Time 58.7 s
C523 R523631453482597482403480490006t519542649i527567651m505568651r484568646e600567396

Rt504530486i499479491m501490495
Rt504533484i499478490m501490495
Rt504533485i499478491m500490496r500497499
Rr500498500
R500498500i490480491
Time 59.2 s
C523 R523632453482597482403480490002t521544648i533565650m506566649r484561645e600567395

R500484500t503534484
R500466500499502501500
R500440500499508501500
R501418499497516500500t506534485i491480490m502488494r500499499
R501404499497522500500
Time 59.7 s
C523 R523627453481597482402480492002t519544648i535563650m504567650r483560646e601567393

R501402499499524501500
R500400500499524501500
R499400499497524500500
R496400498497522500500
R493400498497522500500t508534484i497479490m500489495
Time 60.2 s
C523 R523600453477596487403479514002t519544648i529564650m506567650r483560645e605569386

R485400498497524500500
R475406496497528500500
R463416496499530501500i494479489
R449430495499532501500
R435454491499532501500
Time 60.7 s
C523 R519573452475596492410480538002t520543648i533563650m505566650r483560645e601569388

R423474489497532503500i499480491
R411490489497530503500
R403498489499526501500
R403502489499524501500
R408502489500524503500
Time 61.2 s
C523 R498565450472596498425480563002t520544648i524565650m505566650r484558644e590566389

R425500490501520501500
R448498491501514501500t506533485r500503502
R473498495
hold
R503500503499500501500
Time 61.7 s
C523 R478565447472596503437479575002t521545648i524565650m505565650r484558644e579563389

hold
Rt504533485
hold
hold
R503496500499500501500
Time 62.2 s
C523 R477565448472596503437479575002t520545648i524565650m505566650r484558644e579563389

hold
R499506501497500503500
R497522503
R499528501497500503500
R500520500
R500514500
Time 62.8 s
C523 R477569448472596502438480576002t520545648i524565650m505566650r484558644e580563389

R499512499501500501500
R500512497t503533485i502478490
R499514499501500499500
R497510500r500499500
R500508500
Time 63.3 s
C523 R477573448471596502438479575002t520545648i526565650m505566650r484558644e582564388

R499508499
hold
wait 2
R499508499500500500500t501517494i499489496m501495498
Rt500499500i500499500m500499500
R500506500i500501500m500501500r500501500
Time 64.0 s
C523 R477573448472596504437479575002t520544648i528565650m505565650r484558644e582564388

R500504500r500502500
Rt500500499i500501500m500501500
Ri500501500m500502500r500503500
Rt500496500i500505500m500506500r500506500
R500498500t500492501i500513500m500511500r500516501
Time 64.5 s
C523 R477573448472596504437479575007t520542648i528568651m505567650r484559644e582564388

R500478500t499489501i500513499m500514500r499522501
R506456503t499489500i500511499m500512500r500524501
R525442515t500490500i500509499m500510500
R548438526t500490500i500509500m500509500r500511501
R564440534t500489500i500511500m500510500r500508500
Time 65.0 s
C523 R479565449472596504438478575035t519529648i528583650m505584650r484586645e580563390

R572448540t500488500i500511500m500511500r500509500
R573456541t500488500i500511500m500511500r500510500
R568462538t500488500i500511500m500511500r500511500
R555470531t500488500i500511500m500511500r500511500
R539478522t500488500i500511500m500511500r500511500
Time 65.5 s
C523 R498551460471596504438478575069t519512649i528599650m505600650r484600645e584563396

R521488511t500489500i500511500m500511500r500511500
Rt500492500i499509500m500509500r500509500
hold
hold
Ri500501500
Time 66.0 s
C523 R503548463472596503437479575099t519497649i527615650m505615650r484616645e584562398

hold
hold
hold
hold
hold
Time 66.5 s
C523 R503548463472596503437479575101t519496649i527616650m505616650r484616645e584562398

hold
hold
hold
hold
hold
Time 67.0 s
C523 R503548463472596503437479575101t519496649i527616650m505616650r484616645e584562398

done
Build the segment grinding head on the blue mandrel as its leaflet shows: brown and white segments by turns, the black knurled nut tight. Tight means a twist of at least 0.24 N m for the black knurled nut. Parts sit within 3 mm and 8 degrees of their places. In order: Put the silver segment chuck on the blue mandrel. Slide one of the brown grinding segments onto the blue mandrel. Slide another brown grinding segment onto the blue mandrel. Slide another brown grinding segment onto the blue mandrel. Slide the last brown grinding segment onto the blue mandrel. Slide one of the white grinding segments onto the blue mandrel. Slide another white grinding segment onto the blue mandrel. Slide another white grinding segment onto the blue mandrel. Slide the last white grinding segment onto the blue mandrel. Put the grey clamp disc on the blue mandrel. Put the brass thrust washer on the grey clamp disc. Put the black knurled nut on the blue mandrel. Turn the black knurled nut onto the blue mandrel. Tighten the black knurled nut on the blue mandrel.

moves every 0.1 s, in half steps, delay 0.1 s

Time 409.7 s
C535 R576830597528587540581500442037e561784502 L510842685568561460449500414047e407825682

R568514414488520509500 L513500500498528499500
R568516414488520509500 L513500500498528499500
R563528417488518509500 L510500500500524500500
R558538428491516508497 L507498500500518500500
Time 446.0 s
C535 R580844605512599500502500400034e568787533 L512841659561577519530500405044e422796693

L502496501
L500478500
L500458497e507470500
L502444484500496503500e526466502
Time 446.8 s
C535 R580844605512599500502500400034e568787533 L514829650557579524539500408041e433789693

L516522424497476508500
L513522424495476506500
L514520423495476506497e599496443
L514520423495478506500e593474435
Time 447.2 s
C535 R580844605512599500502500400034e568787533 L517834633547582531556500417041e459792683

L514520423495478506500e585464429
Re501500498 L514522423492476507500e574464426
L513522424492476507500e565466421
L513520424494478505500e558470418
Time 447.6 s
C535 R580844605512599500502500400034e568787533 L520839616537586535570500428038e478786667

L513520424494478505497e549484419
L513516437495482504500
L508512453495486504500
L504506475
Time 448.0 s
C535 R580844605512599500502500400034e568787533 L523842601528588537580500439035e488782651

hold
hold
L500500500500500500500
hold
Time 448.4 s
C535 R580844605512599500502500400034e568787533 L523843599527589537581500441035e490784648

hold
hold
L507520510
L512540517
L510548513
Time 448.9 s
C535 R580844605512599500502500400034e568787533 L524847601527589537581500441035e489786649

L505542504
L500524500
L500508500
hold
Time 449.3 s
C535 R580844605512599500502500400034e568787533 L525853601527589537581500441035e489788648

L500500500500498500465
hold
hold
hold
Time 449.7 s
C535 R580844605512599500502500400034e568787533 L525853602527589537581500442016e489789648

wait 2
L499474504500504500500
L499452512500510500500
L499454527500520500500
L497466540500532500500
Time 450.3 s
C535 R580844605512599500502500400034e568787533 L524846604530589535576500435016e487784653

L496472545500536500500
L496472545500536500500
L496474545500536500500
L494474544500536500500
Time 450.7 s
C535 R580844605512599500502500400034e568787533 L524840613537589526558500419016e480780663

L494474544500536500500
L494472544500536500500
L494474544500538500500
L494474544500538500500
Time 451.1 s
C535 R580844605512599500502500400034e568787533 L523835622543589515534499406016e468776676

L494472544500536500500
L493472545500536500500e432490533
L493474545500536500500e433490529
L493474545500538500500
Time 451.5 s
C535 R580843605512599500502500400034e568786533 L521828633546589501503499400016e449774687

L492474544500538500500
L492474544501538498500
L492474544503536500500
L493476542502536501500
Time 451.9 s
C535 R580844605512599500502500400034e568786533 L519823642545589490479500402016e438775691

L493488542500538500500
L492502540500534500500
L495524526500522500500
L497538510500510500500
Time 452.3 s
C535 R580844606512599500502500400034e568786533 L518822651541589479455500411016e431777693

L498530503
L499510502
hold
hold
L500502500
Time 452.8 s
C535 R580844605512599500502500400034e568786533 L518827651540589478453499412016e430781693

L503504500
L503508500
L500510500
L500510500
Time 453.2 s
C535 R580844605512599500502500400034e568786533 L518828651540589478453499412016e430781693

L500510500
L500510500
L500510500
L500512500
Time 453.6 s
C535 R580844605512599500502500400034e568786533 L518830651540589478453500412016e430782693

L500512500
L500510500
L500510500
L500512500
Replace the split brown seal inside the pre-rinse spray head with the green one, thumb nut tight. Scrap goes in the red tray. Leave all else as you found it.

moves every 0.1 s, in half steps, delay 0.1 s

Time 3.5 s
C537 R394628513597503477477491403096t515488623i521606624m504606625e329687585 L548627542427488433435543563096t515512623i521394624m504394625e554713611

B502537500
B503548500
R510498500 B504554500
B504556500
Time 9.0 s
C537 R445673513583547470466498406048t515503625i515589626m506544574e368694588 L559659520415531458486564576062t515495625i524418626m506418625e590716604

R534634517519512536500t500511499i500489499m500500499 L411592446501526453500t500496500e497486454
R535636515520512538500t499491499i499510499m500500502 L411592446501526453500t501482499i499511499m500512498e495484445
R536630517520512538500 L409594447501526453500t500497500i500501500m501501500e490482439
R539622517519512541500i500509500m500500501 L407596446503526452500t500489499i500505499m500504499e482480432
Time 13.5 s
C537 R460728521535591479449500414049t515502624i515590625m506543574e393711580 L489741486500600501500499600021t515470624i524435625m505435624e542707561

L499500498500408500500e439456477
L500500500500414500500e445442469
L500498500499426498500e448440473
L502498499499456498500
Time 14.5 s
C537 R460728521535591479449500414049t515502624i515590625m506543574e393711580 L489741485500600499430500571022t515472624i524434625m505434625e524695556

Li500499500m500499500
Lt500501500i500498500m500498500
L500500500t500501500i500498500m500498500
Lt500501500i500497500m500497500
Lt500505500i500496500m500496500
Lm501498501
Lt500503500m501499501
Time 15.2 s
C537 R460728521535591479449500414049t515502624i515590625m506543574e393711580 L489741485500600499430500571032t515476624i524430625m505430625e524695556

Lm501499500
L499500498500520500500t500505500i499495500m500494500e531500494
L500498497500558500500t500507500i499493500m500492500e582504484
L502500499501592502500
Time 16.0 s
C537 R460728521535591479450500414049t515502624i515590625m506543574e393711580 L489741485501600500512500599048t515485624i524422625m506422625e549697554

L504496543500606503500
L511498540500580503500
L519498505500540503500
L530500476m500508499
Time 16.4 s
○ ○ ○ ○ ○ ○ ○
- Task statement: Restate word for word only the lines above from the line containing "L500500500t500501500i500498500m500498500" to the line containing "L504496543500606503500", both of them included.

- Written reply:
L500500500t500501500i500498500m500498500
Lt500501500i500497500m500497500
Lt500505500i500496500m500496500
Lm501498501
Lt500503500m501499501
Time 15.2 s
C537 R460728521535591479449500414049t515502624i515590625m506543574e393711580 L489741485500600499430500571032t515476624i524430625m505430625e524695556

Lm501499500
L499500498500520500500t500505500i499495500m500494500e531500494
L500498497500558500500t500507500i499493500m500492500e582504484
L502500499501592502500
Time 16.0 s
C537 R460728521535591479450500414049t515502624i515590625m506543574e393711580 L489741485501600500512500599048t515485624i524422625m506422625e549697554

L504496543500606503500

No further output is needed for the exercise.